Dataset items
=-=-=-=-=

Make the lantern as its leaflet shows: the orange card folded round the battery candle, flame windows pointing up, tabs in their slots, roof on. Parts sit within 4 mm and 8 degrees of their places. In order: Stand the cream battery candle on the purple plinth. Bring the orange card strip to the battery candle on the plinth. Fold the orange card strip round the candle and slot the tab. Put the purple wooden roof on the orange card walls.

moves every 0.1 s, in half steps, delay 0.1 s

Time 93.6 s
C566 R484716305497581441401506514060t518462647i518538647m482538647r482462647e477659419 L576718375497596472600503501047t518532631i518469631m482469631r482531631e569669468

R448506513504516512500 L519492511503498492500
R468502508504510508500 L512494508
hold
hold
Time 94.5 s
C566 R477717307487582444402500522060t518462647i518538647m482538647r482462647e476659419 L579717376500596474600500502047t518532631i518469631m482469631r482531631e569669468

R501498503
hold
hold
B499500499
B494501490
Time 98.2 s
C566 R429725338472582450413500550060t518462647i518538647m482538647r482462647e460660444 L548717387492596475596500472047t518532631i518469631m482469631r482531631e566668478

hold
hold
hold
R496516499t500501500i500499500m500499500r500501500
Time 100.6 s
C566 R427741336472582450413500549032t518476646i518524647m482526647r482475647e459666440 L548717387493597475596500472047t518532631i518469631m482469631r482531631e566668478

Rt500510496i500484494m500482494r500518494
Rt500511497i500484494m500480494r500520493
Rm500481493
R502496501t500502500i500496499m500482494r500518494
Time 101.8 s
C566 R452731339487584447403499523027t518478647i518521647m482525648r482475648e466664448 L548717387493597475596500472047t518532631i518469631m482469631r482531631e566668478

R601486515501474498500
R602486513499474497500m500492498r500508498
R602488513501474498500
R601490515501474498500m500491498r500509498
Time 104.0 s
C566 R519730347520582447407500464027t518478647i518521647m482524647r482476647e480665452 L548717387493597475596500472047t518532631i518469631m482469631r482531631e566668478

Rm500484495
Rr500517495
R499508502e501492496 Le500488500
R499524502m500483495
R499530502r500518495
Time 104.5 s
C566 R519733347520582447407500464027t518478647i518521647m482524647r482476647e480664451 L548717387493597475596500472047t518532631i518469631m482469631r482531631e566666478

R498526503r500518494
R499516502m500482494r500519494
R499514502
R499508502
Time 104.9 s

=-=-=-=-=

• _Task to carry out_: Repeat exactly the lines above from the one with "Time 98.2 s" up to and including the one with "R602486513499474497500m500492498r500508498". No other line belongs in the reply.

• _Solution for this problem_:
Time 98.2 s
C566 R429725338472582450413500550060t518462647i518538647m482538647r482462647e460660444 L548717387492596475596500472047t518532631i518469631m482469631r482531631e566668478

hold
hold
hold
R496516499t500501500i500499500m500499500r500501500
Time 100.6 s
C566 R427741336472582450413500549032t518476646i518524647m482526647r482475647e459666440 L548717387493597475596500472047t518532631i518469631m482469631r482531631e566668478

Rt500510496i500484494m500482494r500518494
Rt500511497i500484494m500480494r500520493
Rm500481493
R502496501t500502500i500496499m500482494r500518494
Time 101.8 s
C566 R452731339487584447403499523027t518478647i518521647m482525648r482475648e466664448 L548717387493597475596500472047t518532631i518469631m482469631r482531631e566668478

R601486515501474498500
R602486513499474497500m500492498r500508498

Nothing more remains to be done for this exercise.